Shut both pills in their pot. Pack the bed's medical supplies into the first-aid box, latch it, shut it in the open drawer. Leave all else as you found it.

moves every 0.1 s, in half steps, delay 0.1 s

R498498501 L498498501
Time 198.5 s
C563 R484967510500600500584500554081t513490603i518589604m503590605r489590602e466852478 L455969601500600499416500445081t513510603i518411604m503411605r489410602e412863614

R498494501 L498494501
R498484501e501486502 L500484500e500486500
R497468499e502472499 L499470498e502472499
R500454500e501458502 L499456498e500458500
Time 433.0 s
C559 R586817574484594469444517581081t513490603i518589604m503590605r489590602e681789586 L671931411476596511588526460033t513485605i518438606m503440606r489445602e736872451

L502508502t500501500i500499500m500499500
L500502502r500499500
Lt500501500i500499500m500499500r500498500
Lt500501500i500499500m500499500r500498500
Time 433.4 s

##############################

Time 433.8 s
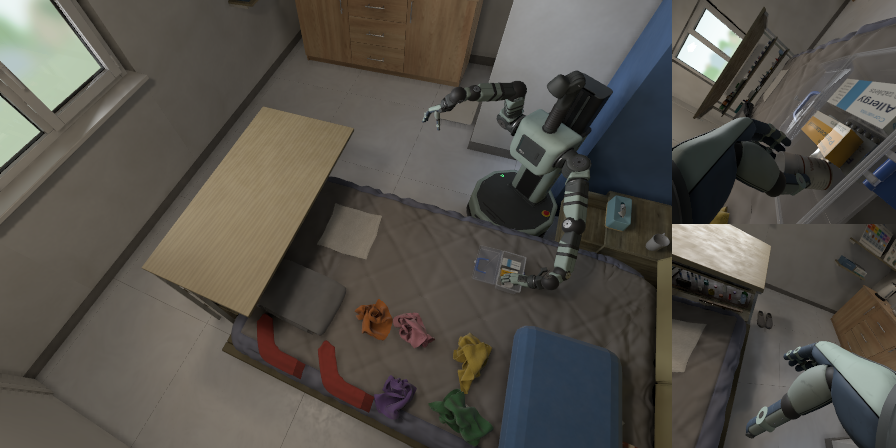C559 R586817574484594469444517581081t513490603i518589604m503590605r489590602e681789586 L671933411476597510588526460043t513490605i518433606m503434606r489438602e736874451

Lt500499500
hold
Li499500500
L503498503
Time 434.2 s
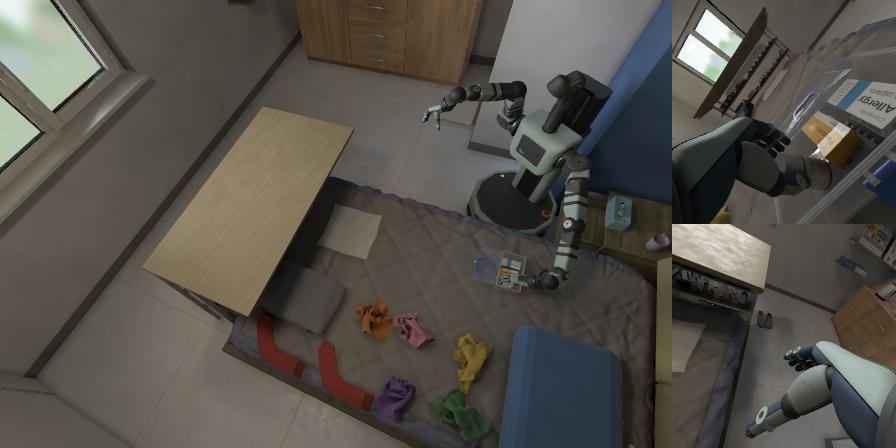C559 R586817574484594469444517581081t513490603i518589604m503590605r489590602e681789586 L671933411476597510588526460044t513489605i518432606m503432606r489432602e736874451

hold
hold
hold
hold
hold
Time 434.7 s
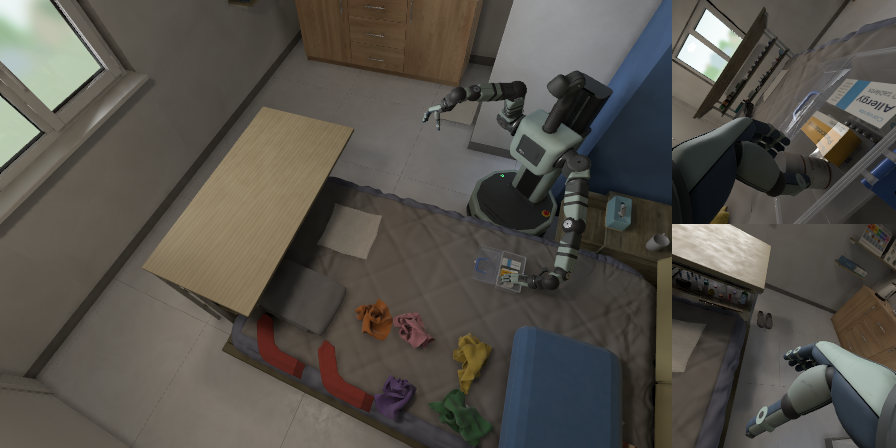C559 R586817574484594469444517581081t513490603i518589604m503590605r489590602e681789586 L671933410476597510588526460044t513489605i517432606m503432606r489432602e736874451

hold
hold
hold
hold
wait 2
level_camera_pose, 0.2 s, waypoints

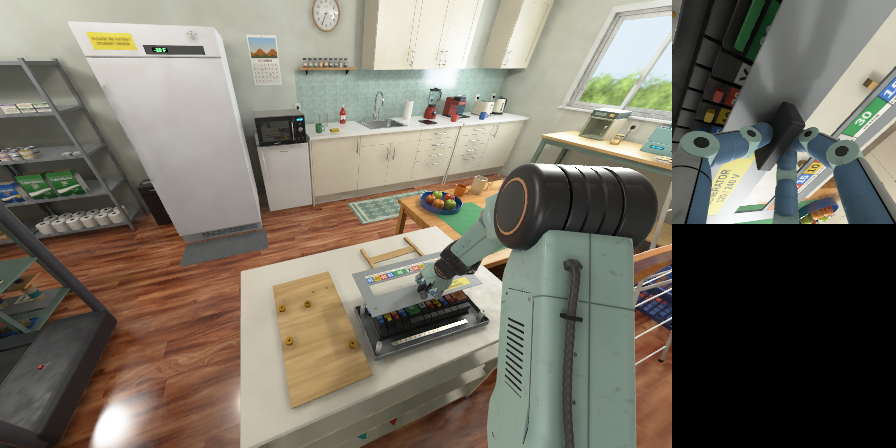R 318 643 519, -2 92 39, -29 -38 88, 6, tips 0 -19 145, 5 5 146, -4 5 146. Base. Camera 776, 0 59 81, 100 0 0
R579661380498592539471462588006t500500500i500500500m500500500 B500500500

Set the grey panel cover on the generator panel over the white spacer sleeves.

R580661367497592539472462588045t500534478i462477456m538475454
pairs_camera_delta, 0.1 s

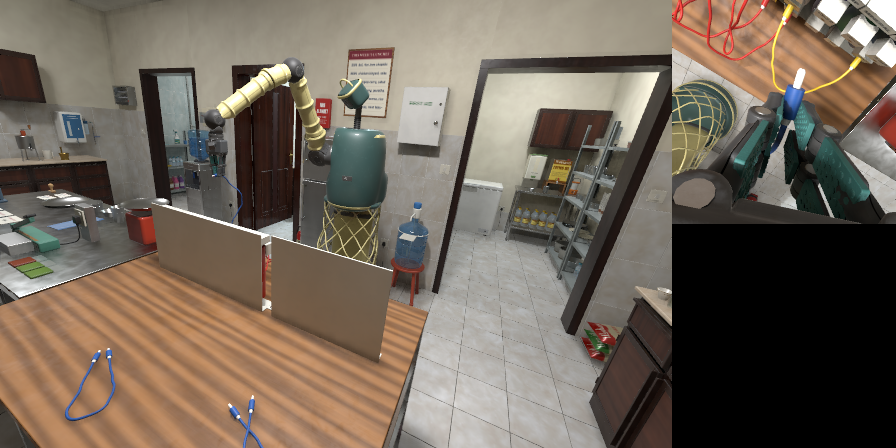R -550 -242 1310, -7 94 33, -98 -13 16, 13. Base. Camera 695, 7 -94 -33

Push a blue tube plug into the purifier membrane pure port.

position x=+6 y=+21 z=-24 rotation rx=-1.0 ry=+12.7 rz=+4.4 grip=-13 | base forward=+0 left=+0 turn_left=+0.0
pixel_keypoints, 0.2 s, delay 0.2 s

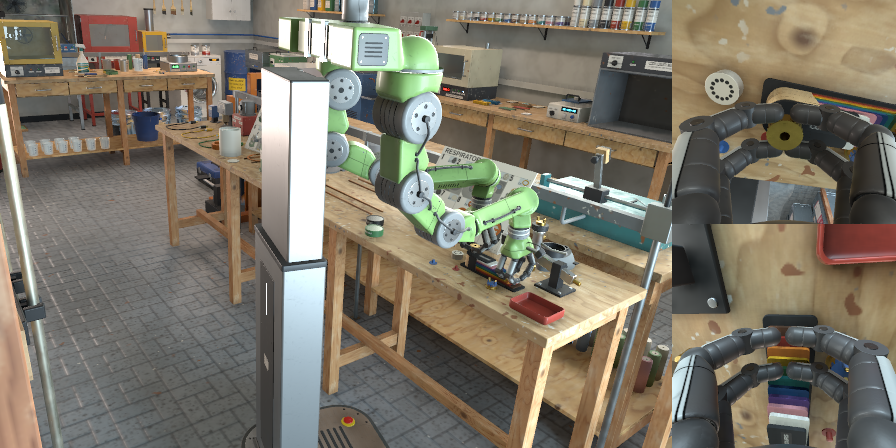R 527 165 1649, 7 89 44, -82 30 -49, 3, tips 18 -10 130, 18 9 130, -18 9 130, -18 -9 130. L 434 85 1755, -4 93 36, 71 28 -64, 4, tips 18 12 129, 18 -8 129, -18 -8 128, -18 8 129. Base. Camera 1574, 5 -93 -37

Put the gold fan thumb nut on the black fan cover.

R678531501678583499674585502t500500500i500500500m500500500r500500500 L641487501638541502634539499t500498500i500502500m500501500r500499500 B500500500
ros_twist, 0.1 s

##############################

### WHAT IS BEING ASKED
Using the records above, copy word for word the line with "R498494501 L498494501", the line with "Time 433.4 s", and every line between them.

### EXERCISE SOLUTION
R498494501 L498494501
R498484501e501486502 L500484500e500486500
R497468499e502472499 L499470498e502472499
R500454500e501458502 L499456498e500458500
Time 433.0 s
C559 R586817574484594469444517581081t513490603i518589604m503590605r489590602e681789586 L671931411476596511588526460033t513485605i518438606m503440606r489445602e736872451

L502508502t500501500i500499500m500499500
L500502502r500499500
Lt500501500i500499500m500499500r500498500
Lt500501500i500499500m500499500r500498500
Time 433.4 s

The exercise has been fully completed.